Vladimir Ryabinin, segretario esecutivo della Commissione oceanografica intergovernativa dell’Unesco ha lanciato un forte monito sul fatto che in futuro le acque del pianeta si riscalderanno, s’innalzeranno e conterranno più residui plastici che pesci. Le conseguenze saranno catastrofiche: uragani violenti, aree costiere sommerse e persone costrette ad emigrare, riduzione di ossigeno nell’acqua e nell’atmosfera per l’assenza di fitoplancton e proliferazione di alghe tossiche. L’oceano in poche parole sarà mezzo morto: abbiamo lasciato la nostra culla primordiale, le acque, per poi tornare a distruggerle con inquinamento e azioni scellerate, che pagheremo care. Questo è il momento di agire e mettere sul tavolo tutte le conoscenze e competenze per la salvaguardia dell’ecosistema marino, da cui dipendono direttamente 3 miliardi di persone per la loro sussistenza.

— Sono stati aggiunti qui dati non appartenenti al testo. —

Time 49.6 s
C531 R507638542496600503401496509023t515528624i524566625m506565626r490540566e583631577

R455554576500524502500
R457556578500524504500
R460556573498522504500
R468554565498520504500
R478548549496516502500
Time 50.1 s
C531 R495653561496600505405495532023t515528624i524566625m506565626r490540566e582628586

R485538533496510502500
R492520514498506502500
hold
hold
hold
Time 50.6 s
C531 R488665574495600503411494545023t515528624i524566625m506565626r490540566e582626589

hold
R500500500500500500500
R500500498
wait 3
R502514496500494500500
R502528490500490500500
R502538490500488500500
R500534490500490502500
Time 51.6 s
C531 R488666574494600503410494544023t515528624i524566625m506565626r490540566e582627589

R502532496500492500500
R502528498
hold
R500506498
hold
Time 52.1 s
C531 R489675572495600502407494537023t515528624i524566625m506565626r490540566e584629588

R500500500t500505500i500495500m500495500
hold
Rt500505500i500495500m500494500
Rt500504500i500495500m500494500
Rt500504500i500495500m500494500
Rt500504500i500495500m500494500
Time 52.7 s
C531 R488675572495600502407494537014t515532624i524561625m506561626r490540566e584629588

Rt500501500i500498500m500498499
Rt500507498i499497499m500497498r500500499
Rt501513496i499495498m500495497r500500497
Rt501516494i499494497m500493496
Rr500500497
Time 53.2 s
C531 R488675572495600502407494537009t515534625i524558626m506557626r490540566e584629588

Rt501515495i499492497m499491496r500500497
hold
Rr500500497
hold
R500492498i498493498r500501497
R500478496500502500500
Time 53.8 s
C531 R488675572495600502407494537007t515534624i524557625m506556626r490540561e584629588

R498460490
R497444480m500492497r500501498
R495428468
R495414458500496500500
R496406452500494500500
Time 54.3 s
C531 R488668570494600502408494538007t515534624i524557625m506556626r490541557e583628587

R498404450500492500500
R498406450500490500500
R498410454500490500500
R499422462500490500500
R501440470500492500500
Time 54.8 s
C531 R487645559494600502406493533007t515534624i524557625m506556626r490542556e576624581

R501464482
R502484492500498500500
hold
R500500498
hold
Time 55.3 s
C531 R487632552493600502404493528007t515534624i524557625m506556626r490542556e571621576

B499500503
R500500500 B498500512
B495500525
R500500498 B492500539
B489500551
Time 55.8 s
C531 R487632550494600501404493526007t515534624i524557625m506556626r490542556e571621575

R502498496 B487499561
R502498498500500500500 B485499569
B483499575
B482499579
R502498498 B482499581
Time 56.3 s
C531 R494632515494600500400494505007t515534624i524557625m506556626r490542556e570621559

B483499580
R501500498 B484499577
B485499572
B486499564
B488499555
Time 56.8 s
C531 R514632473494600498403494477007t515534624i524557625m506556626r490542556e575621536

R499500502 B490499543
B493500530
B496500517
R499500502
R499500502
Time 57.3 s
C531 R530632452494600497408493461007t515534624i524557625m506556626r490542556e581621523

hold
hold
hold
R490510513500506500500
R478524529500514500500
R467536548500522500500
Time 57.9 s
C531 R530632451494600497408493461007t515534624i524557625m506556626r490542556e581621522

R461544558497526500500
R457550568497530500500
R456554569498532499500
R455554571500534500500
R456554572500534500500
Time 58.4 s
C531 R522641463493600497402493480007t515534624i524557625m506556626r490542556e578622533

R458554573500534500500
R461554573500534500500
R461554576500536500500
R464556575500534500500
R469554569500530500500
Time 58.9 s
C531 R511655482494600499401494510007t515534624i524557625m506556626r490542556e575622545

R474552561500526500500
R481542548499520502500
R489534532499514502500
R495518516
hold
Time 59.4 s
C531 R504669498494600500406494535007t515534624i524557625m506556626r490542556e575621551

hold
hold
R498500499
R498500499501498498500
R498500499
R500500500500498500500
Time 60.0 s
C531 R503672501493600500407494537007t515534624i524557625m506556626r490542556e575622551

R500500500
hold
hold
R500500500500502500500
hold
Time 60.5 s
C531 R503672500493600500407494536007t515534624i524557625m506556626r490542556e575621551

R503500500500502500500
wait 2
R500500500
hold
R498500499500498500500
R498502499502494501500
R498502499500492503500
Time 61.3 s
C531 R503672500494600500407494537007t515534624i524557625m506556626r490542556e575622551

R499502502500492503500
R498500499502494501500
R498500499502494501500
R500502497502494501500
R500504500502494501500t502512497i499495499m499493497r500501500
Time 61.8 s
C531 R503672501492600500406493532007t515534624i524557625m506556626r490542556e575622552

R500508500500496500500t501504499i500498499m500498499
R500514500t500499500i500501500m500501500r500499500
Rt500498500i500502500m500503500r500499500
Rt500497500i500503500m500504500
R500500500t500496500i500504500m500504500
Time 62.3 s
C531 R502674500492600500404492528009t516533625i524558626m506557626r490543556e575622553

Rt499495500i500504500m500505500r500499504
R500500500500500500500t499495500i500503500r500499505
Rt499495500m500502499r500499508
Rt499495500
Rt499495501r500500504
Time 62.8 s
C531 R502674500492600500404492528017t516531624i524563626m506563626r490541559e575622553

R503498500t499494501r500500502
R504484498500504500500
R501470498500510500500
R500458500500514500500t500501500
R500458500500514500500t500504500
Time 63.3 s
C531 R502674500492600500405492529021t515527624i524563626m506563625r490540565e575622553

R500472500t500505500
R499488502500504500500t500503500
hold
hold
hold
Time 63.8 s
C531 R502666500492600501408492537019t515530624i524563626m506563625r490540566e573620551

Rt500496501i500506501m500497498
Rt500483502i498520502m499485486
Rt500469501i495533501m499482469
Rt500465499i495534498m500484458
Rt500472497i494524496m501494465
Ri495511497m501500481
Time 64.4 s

Purtroppo i dati sono sconfortanti: il rapporto plastica:pesci è 1:1, le tonnellate di rifiuti sversati in mare ogni anno sono 8, il 40% degli oceani è danneggiato a causa di attività umane e sono 1,2 milioni per chilometro quadrato i frammenti di microplastiche nel Mediterraneo. Questi dati dovrebbero bastare a far salire questo tema nelle agende dei governi, che hanno consapevolezza del problema ma spesso si arenano quando si tratta di gestirlo in modo efficace e incisivo, mancano politiche comuni e solo l’1% delle risorse economiche vengono spese per la ricerca sugli oceani nel mondo; in realtà sarebbe un investimento lungimirante dato lo stato delle cose. Il mare sta combattendo per la sopravvivenza, ma noi dobbiamo aiutarlo per aiutare noi stessi.
DA “LA REPUBBLICA”
A cura di M.B.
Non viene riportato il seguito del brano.